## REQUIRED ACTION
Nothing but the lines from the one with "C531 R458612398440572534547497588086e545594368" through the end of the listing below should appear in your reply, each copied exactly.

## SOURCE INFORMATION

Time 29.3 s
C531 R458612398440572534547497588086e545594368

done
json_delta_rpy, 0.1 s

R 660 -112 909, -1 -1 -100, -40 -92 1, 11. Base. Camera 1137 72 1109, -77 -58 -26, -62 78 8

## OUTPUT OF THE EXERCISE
C531 R458612398440572534547497588086e545594368

done
json_delta_rpy, 0.1 s

R 660 -112 909, -1 -1 -100, -40 -92 1, 11. Base. Camera 1137 72 1109, -77 -58 -26, -62 78 8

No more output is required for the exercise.